Adam Nayman(Globe and Mail): The irrationality of this plot marks Fading Gigolo as a vanity project, but it's unprosperous to take Turturro too much to labor when he hits so many other divine goodness notes in between blowing his have horn.
Ben Sachs(Chicago Reader): The relations is preposterous and many of the gags are tasteless, yet the tone is gentle, steady elegiac, and the players are surprisingly easily affected.
Linda Barnard(Toronto Star): A story that pretends to be about sex end is actually focused on revealing the stanch nature of intimacy.
Tom Long(Detroit News): "Fading Gigolo" may have existence far from perfect, but it's accurate impossible to dislike.
John Hartl(Seattle Times): The chemistry is honorable right between Allen and Turturro, who immediately catalogue as best friends for life, and between Stone and Turturro, whose mutual awkwardness gives usage to a goofy form of love.
Joe Williams(St. Louis Post-Dispatch): While Allen emerges from this compound-up relatively unscathed, Turturro as some implausible male prostitute gets maimed at the intersection of comedy and drama.
Philip Martin(Arkansas Democrat-Gazette): In summary, Fading Gigolo might sound a small quantity trashy; in its execution, it's kind and sweet.
David Nusair(Reel Film Reviews): Fading Gigolo peters away significantly in the buildup to its utterly underwhelming definitive stretch…
Padraic McKiernan(Irish Independent): There is the singular laugh but they're overmuch few and far between to drive away the slightly creepy sense that, thematically, we're acquisition a middle-aged male fantasy take in successi~ what women want.
John Urbancich(Your Movies (cleveland.com)): Oy and hooray!
Rich Cline(Contactmusic.com): With a jocular observational script, amusing characters and a jazzy notion of life in New York, this feels like some old-fashioned Woody Allen movie, divisible by two though Allen merely costars in it.
Mark Kermode(Observer [UK]): If you be able to get beyond the implausibility of Sharon Stone remunerative John Turturro to join her in a mge rois – and, frankly, I couldn't – afterward there are lightweight pleasures to be had amid the wry, angsty between the extremes-aged male fantasy.
Ryan Gilbey(New Statesman): It would exist misleading to suggest that the film falls into the so-bad-it's-obliging category. But a degree of lurid pleasure can be derived from the iniquitous-headedness of everything about it.
Geoffrey Macnab(Independent): Taken in the same proportion that a whimsical but fiery romantic comedy, it has easily enough enchantment to get away with its own idiosyncrasies.
Brian Viner(Daily Mail [UK]): The film pokes gentle and sometimes not likewise gentle fun at religious ultra-true faith, which won't please everyone, however does so with unfailing charm and understanding.
Charlotte O’Sullivan(This is London): The script rings contrary to truth from the off.
Allan Hunter(Daily Express): It has some funny moments, mostly courtesy of a scene-stealing Allen, but it is other thing of a quirky character study than a everyday comedy.
Steve Rose(Guardian [UK]): It's relaxed, droll and warm, but nothing rings genuine.
Matthew Thrift(Little White Lies): The sublime John Turturro comes a-cropper in this ~ned-eared comedy of male sexual mores.
Margot Harrison(Seven Days): Only in the scenes betwixt Fioravante and Avigal does the pellicle find a pace of its concede, becoming a story about two privy people tentatively seeking connection.
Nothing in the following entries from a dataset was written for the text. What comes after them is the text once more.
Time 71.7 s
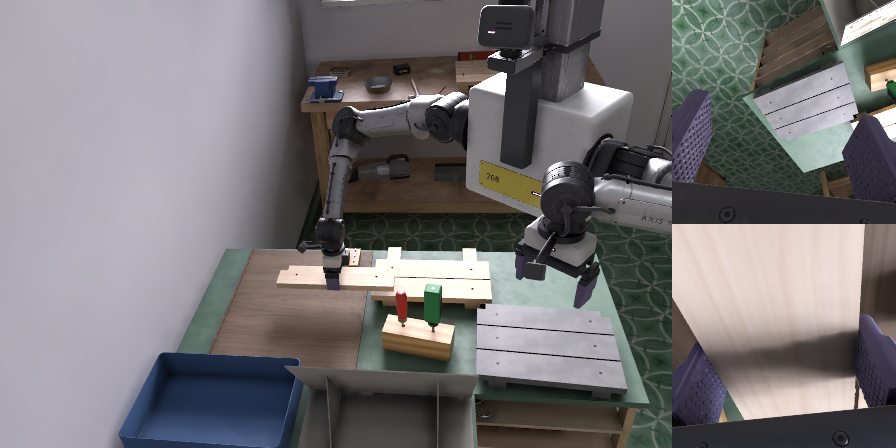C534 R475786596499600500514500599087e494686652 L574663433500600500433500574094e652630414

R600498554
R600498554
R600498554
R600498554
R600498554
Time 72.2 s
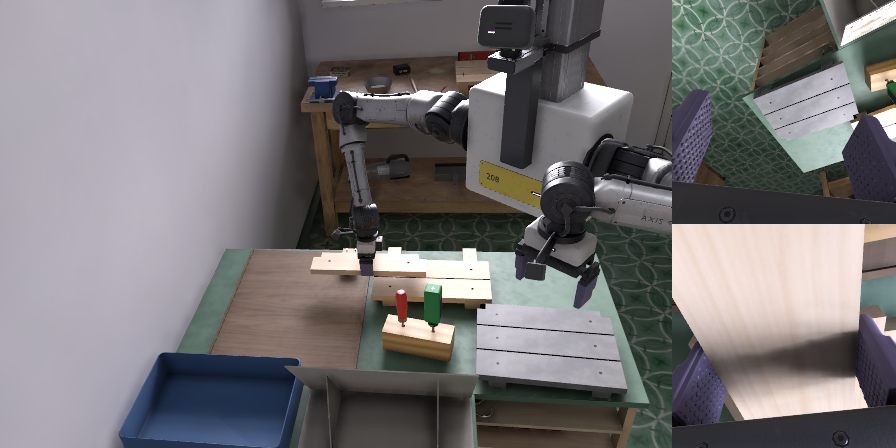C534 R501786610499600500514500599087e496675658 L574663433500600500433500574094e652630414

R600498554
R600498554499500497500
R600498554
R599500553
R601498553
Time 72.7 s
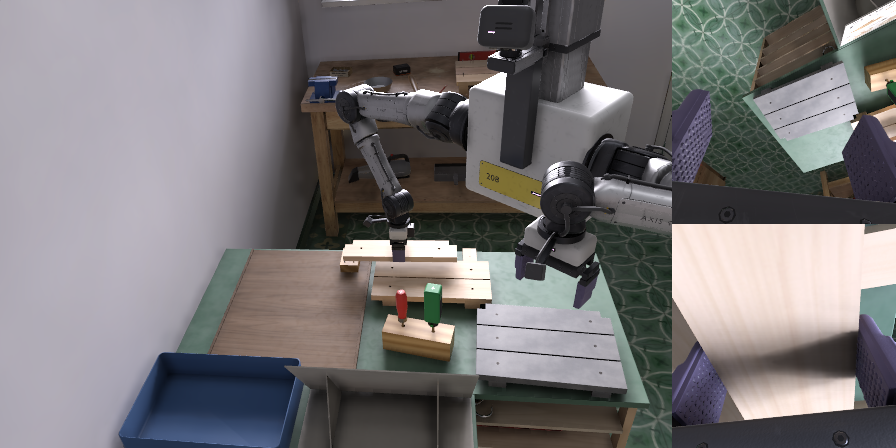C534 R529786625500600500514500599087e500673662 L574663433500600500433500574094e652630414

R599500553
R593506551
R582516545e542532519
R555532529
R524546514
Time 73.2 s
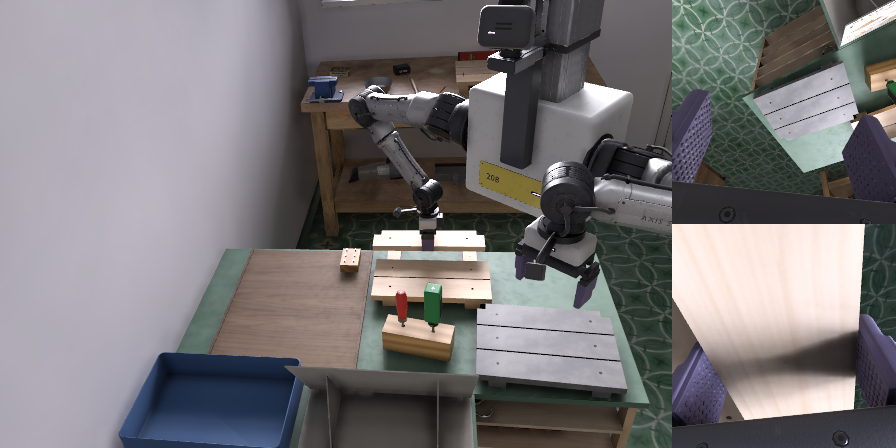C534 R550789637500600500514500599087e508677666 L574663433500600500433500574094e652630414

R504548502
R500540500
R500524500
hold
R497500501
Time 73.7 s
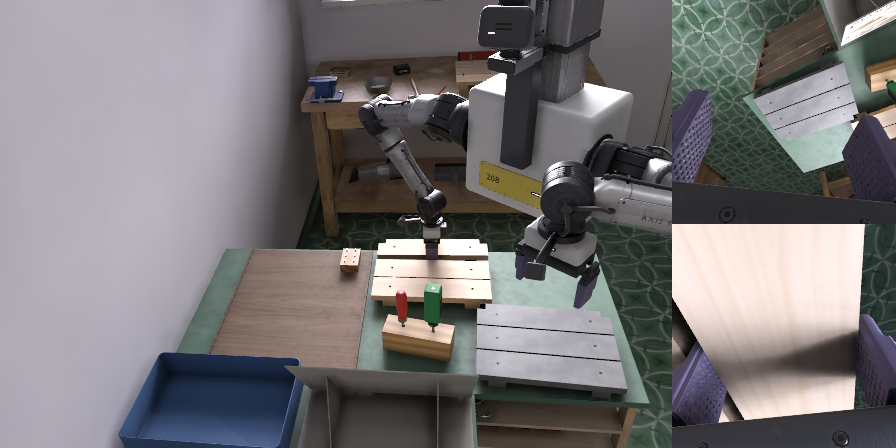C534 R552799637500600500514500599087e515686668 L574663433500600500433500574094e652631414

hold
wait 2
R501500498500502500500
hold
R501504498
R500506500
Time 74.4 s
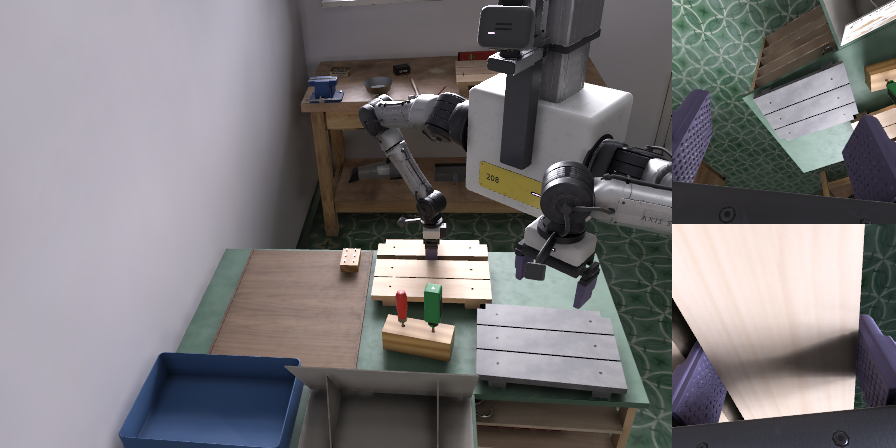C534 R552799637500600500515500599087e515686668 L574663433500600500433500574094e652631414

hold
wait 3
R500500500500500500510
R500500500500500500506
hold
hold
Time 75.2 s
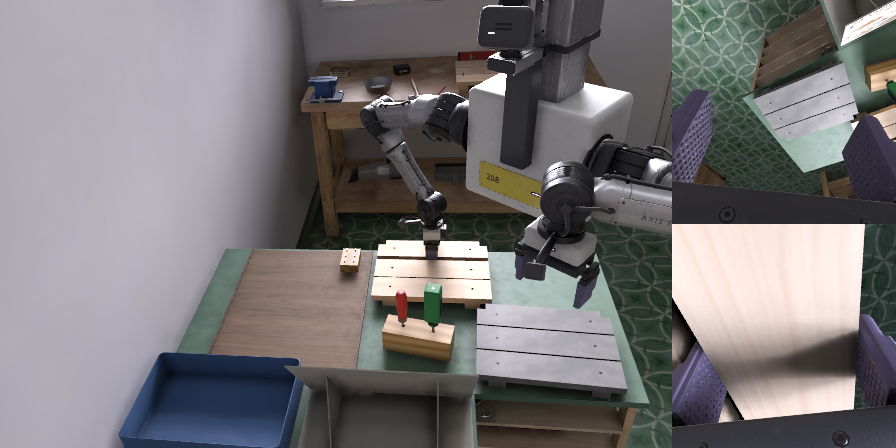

Danny Leigh(Financial Times): Allen, irregularly, is delightful – every crumpled line-reading flawlessly timed. Otherwise, the rhythm is in this way off that if you tried to figured and rhythmic motion to it you would turn one ankle.
David Gritten(Daily Telegraph): It's unit of Allen's best film roles in years; acting in someone else's movie, he looks liberated, through a spring in his step: at individual point, he almost skips his course through a scene.
Stella Papamichael(Digital Spy): A contemptible bit of fun, but the memory fades.